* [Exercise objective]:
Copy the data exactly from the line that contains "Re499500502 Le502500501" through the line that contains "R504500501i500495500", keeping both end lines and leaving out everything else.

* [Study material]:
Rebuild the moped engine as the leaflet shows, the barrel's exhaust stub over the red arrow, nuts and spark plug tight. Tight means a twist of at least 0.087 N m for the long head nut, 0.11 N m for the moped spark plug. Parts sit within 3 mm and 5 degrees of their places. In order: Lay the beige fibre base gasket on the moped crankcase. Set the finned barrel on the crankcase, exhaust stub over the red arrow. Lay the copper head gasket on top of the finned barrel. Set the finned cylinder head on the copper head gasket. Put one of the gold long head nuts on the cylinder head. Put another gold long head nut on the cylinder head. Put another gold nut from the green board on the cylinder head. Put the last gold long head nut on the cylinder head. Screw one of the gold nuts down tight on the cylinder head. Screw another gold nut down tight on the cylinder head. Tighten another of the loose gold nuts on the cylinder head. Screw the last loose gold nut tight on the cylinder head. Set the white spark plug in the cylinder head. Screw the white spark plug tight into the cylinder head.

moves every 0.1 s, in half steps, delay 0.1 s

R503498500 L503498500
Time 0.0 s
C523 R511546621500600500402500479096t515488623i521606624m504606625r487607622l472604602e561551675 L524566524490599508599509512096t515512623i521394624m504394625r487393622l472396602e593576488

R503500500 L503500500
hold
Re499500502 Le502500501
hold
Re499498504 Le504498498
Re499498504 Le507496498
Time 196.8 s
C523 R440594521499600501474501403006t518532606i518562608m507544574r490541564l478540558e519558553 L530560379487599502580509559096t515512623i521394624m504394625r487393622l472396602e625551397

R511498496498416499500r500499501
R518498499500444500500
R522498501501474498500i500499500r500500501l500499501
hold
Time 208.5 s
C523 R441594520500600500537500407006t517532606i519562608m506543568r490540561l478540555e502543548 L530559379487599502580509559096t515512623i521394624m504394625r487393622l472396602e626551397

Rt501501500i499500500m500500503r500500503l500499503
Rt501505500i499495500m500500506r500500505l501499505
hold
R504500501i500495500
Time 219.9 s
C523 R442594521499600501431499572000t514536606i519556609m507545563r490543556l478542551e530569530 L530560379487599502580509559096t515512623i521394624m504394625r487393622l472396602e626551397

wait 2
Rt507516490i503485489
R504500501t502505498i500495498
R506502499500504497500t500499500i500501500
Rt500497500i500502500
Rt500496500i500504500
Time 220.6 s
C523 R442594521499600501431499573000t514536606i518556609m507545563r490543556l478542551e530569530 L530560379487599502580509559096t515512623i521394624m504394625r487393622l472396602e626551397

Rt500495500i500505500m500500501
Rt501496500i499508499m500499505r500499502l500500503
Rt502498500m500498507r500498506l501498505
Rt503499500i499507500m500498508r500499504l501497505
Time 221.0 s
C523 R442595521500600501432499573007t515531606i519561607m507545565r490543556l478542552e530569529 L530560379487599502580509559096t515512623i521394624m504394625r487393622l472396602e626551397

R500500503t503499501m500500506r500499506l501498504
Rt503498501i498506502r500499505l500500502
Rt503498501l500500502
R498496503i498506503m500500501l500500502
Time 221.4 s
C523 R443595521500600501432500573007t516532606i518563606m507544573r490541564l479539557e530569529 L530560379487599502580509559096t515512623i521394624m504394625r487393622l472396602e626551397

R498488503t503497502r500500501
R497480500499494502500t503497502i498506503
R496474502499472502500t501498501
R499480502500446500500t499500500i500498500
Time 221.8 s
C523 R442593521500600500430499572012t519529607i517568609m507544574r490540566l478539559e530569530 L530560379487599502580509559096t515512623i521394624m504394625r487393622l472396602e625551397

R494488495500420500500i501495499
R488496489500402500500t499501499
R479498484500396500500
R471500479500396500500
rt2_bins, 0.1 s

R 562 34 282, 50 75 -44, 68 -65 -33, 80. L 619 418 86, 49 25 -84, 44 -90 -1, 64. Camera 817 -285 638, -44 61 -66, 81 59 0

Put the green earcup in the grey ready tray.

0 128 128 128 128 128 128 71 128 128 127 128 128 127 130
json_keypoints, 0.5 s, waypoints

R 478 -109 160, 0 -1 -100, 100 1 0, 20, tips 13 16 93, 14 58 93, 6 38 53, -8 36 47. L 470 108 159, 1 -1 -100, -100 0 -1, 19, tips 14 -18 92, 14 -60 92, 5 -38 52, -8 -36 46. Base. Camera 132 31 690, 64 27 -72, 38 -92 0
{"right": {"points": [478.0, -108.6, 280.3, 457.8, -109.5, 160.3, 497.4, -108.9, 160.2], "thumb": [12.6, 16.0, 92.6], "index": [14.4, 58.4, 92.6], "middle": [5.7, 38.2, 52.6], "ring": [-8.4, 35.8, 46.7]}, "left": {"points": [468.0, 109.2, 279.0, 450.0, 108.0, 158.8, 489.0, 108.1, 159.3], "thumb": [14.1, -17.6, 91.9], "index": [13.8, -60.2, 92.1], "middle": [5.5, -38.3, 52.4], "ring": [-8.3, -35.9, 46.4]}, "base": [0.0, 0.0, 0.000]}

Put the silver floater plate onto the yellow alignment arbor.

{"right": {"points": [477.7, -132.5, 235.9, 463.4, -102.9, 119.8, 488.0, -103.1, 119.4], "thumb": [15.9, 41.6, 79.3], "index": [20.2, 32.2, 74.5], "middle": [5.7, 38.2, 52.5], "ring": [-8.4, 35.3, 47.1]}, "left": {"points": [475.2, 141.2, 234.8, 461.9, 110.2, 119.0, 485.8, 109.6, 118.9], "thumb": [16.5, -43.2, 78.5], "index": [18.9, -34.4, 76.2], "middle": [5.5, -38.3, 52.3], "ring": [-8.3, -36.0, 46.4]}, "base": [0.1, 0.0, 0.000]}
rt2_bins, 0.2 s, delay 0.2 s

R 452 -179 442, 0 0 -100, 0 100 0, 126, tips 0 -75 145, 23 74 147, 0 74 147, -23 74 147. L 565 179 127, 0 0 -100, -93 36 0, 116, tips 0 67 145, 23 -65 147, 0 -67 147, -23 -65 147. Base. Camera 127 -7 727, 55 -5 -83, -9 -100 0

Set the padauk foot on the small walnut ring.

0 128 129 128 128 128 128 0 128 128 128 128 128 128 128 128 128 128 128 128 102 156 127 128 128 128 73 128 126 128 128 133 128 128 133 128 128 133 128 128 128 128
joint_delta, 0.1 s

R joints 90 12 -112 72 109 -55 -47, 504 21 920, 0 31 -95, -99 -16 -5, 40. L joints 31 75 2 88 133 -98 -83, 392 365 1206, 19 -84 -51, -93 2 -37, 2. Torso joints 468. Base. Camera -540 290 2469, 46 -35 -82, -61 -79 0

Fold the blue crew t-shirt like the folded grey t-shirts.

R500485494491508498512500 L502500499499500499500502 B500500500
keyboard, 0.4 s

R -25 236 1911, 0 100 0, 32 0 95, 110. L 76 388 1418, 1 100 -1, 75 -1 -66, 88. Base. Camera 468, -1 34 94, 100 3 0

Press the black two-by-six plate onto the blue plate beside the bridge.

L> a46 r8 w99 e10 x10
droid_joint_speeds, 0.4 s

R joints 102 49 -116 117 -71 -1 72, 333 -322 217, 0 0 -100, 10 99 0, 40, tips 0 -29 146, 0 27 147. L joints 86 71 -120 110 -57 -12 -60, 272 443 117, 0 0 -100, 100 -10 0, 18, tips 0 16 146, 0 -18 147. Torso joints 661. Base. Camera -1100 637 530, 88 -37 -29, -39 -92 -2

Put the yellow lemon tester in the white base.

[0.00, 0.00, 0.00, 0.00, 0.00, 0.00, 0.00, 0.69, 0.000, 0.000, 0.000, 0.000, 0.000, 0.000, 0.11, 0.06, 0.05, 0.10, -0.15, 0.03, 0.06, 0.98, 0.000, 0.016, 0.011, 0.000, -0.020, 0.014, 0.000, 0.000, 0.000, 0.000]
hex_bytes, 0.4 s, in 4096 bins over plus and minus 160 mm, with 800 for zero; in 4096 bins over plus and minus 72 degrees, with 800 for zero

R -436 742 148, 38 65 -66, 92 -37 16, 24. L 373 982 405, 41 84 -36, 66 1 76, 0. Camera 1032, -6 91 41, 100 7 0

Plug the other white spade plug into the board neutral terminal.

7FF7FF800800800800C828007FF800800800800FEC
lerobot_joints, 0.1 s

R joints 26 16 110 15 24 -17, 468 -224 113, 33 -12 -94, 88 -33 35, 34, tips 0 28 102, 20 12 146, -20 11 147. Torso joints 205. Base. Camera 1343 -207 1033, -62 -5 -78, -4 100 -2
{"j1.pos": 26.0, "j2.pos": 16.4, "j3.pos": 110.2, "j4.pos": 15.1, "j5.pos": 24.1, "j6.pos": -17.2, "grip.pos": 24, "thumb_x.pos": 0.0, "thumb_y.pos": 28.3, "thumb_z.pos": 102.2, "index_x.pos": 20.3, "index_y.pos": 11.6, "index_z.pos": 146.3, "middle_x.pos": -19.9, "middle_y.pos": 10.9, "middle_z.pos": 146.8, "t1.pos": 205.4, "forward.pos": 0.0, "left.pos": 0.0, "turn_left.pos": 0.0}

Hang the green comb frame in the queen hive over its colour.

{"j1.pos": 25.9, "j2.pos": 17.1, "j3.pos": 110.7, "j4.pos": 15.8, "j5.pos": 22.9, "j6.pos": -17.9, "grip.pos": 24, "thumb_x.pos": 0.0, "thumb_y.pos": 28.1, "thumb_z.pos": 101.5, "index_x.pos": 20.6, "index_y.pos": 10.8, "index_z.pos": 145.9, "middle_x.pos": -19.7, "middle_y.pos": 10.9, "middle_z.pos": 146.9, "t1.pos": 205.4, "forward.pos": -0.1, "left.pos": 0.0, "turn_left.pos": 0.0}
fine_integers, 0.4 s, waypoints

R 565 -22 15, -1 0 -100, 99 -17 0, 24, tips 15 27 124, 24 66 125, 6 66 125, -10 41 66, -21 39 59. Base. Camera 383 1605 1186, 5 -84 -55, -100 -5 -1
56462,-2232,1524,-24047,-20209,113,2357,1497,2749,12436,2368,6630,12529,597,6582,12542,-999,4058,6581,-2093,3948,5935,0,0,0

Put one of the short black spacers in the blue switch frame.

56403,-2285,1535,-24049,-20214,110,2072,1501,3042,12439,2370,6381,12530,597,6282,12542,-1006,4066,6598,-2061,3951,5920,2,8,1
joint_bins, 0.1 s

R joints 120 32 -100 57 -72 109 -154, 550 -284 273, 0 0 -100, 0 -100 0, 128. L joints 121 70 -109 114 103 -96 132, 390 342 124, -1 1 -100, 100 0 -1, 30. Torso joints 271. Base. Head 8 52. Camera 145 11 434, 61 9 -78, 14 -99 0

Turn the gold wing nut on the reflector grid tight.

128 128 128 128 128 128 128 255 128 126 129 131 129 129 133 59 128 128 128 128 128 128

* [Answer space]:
Re499500502 Le502500501
hold
Re499498504 Le504498498
Re499498504 Le507496498
Time 196.8 s
C523 R440594521499600501474501403006t518532606i518562608m507544574r490541564l478540558e519558553 L530560379487599502580509559096t515512623i521394624m504394625r487393622l472396602e625551397

R511498496498416499500r500499501
R518498499500444500500
R522498501501474498500i500499500r500500501l500499501
hold
Time 208.5 s
C523 R441594520500600500537500407006t517532606i519562608m506543568r490540561l478540555e502543548 L530559379487599502580509559096t515512623i521394624m504394625r487393622l472396602e626551397

Rt501501500i499500500m500500503r500500503l500499503
Rt501505500i499495500m500500506r500500505l501499505
hold
R504500501i500495500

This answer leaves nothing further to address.